Where I’m applying tempo
I think this idea of tempo can apply to lots of things in my life (I’m still figuring it out), but four main areas for now are:
- Bodily check-ins: When I’m meditating, or get a moment, I’m trying to explicitly feel what speed my body is moving at, and wants to move at, which I can use to speed up or slow down my day-to-day. This feels like the foundational one – if I’m not moving at the speed my body wants to move at, something needs to urgently change. Otherwise I feel detached from my body, and that is not a nice feeling.
- Plans: Do plans feel they are happening too soon, too late, or on beat? Can I change things around so they feel more in tempo with me?

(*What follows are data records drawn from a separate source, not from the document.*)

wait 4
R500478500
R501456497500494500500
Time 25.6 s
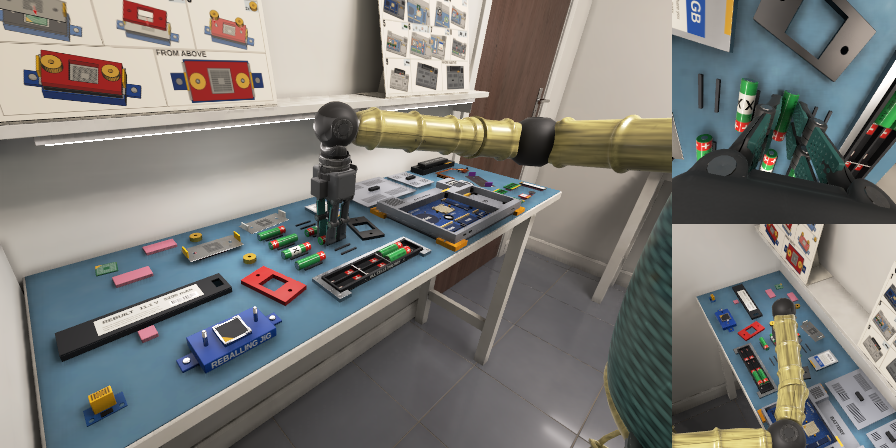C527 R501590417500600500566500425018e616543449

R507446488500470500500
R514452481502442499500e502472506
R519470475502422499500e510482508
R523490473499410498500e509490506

- Environments: Do the spaces I spend time in and interact with allow me to live my life at my tempo, or do they enforce a different speed? Crowded tubes make me feel too fast, long Zoom meetings sat in my bedroom make me feel too slow.
- People: Are the people around me moving at a tempo that is complementary to mine? Incompatible tempos in music can feel forced, awkward, messy and hard to connect with. Incompatible tempos between people can feel the same. This applies to changes in tempo too – if I speed up, or slow down my tempo, will others also respond dynamically? An orchestra doesn’t work if the percussion section slows down but the brass section continues at the same previous speed. The ebbs and flows of interpersonal dynamics, I’m learning, rely on the ability to match, and make space for, changes in tempo.
Summary
I’ve been having a lot of thoughts about tempo – this represents where I’m currently at, and I’m sure they will develop!
Some questions I now ask myself that I’d love to hear from you on in the comments:
- Do your body, plans, environments and people in your life feel like they’re moving at your tempo? Are things landing on beat?
- If not, what changes do you think you can make to bring things more into the right tempo?
- How do you/can you keep yourself and your life in tempo?
The main thing to say is – there’s no explicit way to measure tempo. I don’t sit and try to figure out my tempo (though it can be fun and insightful to try and play the beat of it), and if I do it only serves as a guide rather than any kind of truth. It’s more becoming a useful concept for me to evaluate how I’m feeling about decisions, spaces, relationships and more.